EMA’s human medicines committee (CHMP) has completed its review on the use of the monoclonal antibodies bamlanivimab and etesevimab to treat patients with COVID-19. This review was undertaken to provide a harmonised scientific opinion at EU level to support national decision making on the possible use of the antibodies prior to marketing authorisation.
The Agency concluded that bamlanivimab and etesevimab can be used together to treat confirmed COVID-19 in patients who do not require supplemental oxygen and who are at high risk of their COVID-19 disease becoming severe. The Agency also looked at the use of bamlanivimab alone and concluded that, despite uncertainties around the benefits of monotherapy, it can be considered a treatment option.
The medicines are given by infusion (drip) into a vein and the proposed conditions of use are available.
EMA made its recommendations following a review of data including quality data, and data from a study that looked into the effects of monotherapy and combination therapy in outpatients with COVID-19 who do not need supplemental oxygen. Although some uncertainties remain, particularly around the benefits of monotherapy, the results indicate that the combination reduced the viral load (amount of virus in the back of the nose and throat) more than placebo (a dummy treatment).

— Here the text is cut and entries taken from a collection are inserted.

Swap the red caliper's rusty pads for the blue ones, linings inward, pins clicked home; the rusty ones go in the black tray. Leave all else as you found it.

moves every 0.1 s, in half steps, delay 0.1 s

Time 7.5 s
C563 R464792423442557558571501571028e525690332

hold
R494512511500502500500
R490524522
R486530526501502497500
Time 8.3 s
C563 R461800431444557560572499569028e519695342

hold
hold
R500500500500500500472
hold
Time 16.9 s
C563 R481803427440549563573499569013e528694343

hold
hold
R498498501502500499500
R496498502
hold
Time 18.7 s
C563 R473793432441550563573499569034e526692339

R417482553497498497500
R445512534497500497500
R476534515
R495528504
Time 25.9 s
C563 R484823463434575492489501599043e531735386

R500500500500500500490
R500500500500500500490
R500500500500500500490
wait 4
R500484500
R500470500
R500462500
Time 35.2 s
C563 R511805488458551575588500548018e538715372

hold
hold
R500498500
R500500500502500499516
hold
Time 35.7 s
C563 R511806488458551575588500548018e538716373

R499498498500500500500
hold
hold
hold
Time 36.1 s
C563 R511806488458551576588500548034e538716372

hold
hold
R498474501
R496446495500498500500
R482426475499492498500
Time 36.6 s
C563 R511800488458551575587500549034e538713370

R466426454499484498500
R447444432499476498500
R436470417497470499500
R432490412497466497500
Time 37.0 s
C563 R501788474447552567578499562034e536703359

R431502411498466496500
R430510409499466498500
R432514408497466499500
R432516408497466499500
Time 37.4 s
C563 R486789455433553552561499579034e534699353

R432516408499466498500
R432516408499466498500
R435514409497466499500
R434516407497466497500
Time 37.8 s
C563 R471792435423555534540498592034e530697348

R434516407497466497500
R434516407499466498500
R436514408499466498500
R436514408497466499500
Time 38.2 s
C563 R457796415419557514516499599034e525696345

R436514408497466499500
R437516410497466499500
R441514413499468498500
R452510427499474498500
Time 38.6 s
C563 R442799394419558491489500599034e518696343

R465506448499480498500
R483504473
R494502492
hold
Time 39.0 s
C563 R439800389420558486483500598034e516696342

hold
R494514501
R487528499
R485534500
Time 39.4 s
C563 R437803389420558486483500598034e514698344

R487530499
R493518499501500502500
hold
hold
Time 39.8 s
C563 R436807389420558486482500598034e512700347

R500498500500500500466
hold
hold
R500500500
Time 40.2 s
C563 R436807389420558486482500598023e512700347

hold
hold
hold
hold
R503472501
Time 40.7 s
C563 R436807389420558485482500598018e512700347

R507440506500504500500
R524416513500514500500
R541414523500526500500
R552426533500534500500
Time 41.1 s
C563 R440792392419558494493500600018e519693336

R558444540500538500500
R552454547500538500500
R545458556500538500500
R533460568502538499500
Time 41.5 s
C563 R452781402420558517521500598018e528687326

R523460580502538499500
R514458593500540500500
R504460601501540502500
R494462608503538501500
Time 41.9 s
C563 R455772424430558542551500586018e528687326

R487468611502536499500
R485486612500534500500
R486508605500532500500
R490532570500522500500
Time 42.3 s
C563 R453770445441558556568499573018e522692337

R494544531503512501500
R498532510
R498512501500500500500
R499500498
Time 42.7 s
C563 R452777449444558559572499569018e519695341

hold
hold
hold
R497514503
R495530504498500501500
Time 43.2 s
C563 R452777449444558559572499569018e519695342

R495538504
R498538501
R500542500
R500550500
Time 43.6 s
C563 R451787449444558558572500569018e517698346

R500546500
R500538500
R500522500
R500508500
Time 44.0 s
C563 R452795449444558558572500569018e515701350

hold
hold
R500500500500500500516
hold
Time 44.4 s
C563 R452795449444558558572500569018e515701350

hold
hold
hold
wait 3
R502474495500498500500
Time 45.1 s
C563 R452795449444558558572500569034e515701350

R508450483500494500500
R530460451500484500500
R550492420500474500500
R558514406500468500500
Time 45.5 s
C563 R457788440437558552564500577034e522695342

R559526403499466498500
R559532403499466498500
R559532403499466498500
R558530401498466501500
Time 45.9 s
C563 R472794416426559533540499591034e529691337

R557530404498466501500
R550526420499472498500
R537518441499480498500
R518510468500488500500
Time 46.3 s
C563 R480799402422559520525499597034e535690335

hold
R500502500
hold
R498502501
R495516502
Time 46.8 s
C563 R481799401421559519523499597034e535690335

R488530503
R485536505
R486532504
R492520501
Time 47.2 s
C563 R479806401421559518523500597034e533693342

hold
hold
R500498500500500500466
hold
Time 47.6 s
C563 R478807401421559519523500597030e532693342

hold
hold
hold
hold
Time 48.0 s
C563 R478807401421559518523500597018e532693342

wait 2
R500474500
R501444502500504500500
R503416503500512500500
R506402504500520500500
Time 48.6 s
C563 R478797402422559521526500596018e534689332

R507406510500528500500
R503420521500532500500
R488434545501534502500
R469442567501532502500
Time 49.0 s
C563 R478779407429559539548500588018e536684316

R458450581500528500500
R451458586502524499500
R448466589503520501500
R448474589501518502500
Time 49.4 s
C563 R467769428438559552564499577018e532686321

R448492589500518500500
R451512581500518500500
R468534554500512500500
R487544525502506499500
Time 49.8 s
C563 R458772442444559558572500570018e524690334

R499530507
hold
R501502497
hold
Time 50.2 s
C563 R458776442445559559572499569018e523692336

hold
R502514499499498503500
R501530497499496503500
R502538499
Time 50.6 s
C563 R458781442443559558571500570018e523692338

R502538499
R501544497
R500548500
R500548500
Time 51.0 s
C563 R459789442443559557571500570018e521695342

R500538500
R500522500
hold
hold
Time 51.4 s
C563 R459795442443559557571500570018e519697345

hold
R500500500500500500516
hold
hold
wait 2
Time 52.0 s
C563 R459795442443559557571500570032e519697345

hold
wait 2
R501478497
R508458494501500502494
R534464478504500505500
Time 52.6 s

The results also indicated that the combination and monotherapy led to fewer COVID-19-related medical visits.
In terms of safety, most side effects reported were mild or moderate; however, reactions related to the infusion (including allergic reactions) are likely and should be monitored for.
EMA’s recommendations can now be used to support national advice on the possible use of the antibodies before a marketing authorisation is issued.
More about the medicines
Bamlanivimab and etesevimab are both monoclonal antibodies. A monoclonal antibody is a type of protein that has been designed to recognise and attach to a specific structure (called an antigen). Bamlanivimab and etesevimab have been designed to attach to the spike protein of SARS-CoV-2 at two different sites. When the medicines are attached to the spike protein, the virus is unable to enter the body’s cells.
More about the procedure
The review of antibodies bamlanivimab and etesevimab was started at the request of the EMA Executive Director under Article 5(3) of Regulation 726/2004 following preliminary discussion with the COVID-19 EMA pandemic task force (COVID-ETF), which brings together experts from across the European medicines regulatory network to advise on the development, authorisation and safety monitoring of medicines and vaccines for COVID-19.
The review of the antibodies bamlanivimab and etesevimab was carried out by EMA’s Committee for Medicinal Products for Human Use (CHMP), responsible for questions concerning medicines for human use, which has now issued its scientific opinion. The CHMP’s scientific opinion can be taken into account by EU member states and EMA when evaluating this medicine for the treatment of COVID-19.